05/05/2026
Ikuti Rapat Anev Kinerja TW I 2026, Kalapas Parigi Siap Tindak Lanjuti Arahan Menteri dan Evaluasi Pengawasan
Parigi – Kepala Lembaga Pemasyarakatan (Lapas) Kelas III Parigi, Fentje Mamirahi, bersama jajaran Pejabat Struktural mengikuti Rapat Analisis dan Evaluasi (Anev) Capaian Kinerja Triwulan I Tahun 2026 secara virtual pada Selasa (05/05). Kegiatan ini diselenggarakan oleh Kementerian Imigrasi dan Pemasyarakatan (Kemenimipas) dan membahas secara komprehensif capaian kinerja Inspektorat Jenderal.
Dalam arahannya, Menteri Kemenimipas, Agus Andrianto, menekankan sejumlah poin strategis. Pertama, terkait fungsi Kehumasan, ke depannya akan dibuatkan struktur jabatan yang lebih spesifik, khusus, dan independen secara linier mulai dari tingkat pusat hingga daerah. Kedua, Bapak Menteri menyinggung pentingnya penertiban kepemilikan aset-aset negara, khususnya di lingkungan Pemasyarakatan dan Imigrasi, yang pendataannya harus diperjelas. Terakhir, Beliau menegaskan bahwa bagi pegawai bermasalah yang sudah tidak dapat lagi dibina di tingkat daerah, akan ditarik untuk dilakukan pembinaan langsung di pusat.

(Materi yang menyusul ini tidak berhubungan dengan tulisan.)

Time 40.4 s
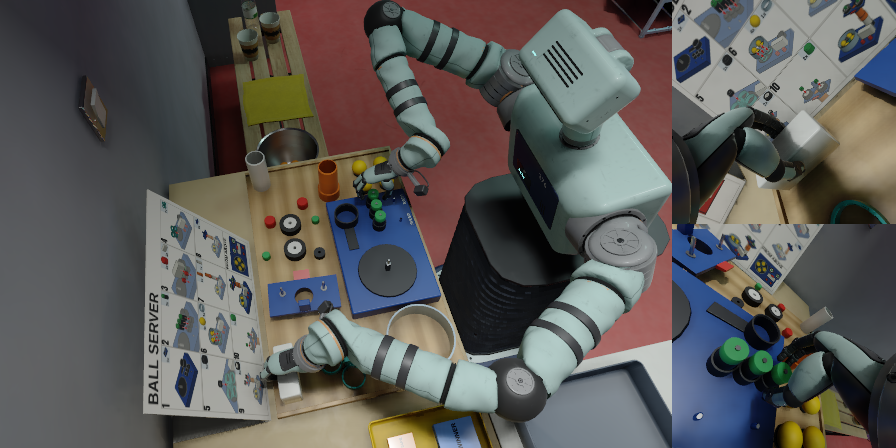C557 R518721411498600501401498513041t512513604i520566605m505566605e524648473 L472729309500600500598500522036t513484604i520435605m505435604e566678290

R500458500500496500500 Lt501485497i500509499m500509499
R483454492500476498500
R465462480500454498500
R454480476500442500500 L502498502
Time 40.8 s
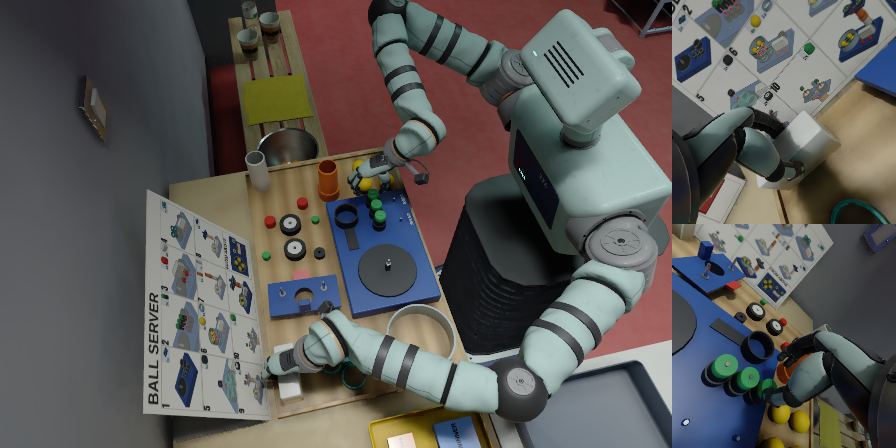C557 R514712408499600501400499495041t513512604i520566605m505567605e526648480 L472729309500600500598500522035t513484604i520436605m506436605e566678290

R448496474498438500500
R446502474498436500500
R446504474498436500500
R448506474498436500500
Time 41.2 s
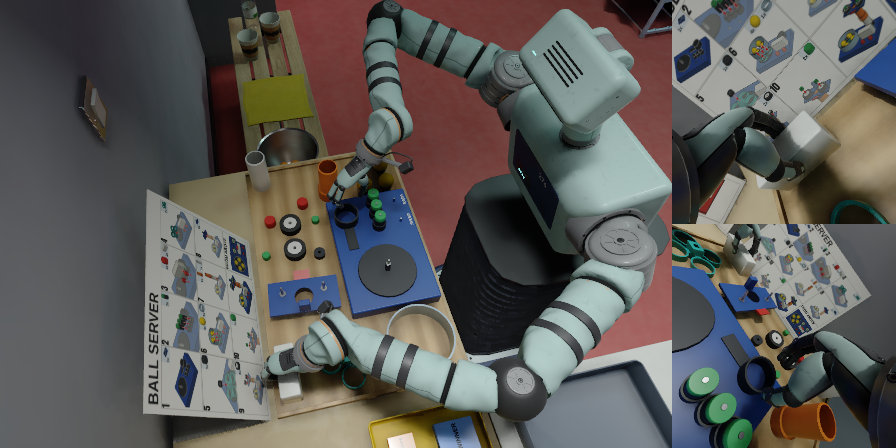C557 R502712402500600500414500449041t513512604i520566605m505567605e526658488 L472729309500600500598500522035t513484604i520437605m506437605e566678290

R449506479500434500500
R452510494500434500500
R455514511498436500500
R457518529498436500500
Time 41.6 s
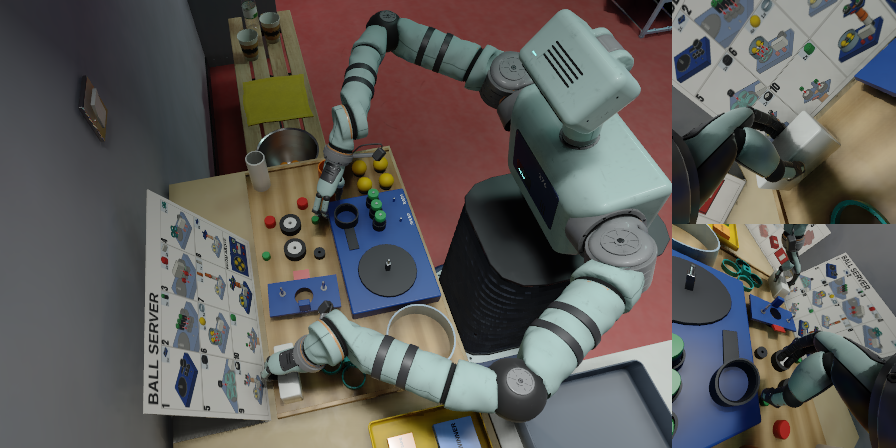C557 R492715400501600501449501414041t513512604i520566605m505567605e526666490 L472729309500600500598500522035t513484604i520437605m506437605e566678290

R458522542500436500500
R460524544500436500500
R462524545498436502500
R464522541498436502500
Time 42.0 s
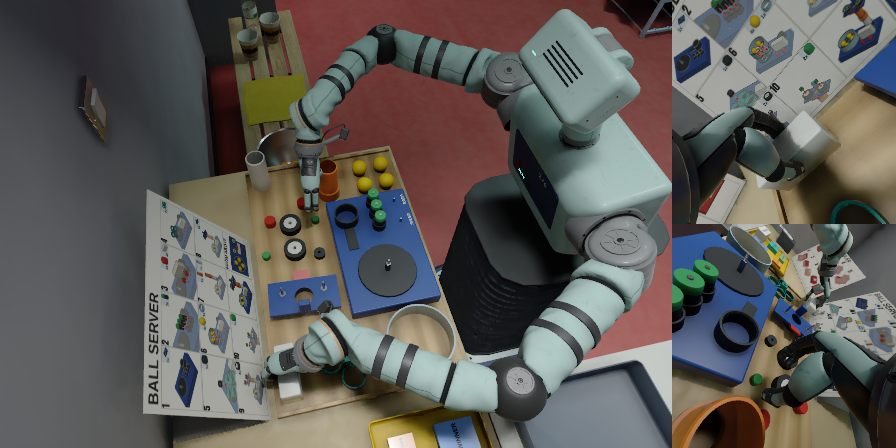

Selain arahan dari Menteri, rapat ini juga memaparkan hasil pengawasan Inspektorat Jenderal. Dalam perannya sebagai pengawas, pendamping, dan konsultan, pengawasan difokuskan pada 4 hal prioritas utama, serta pendampingan pada 11 program prioritas lainnya di sektor jenderal.
Terkait penegakan kedisiplinan ASN sepanjang Januari hingga April 2026, tercatat telah diterbitkan 226 ekstrak putusan hukuman disiplin, yang mayoritas pelanggarannya didominasi oleh jajaran Pemasyarakatan. Pelanggaran terbanyak berupa ketidakhadiran (tidak masuk kerja) dan pelanggaran SOP. Profil pelanggar menunjukkan 94% adalah pegawai laki-laki, didominasi rentang usia 31-40 tahun, dan 62% berada pada level pelaksana operasional.

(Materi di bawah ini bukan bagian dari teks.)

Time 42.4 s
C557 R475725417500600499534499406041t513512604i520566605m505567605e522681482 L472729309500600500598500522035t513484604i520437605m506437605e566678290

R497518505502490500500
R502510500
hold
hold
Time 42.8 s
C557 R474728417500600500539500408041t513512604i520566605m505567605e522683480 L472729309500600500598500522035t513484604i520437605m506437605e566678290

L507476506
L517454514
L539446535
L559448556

Tindakan tegas juga telah diberikan dengan diberhentikannya 34 pegawai, di mana kasus pemicu tertingginya adalah masalah tidak masuk kerja serta tindak pidana. Sementara itu, terkait data pegawai yang berhadapan dengan hukum, terdapat 63 pegawai yang tersangkut masalah hukum, di mana 58 di antaranya berasal dari Ditjen Pemasyarakatan. Mayoritas kasus hukum tersebut adalah perkara narkotika yang penanganannya didominasi oleh Kepolisian.
Pada sektor pengelolaan keuangan negara, disampaikan p**a rekomendasi perbaikan Laporan Keuangan guna memitigasi risiko Opini BPK Tidak WTP. Langkah ini memerlukan intervensi sistematis, kolektif, dan preventif, di antaranya melalui penguatan sistem pengendalian internal, optimalisasi manajemen risiko, serta peningkatan kapasitas SDM pengelola keuangan di satuan kerja.
Menanggapi berbagai catatan evaluasi tersebut, Kepala Lapas Kelas III Parigi, Fentje Mamirahi, menyatakan kesiapannya. "Kami di Lapas Parigi berkomitmen penuh menindaklanjuti arahan Bapak Menteri. Evaluasi terkait kedisiplinan, penertiban aset, pengelolaan keuangan, hingga penguatan humas akan segera kami pedomani guna mencegah terjadinya pelanggaran serta meningkatkan pelayanan pemasyarakatan yang prima," tutupnya.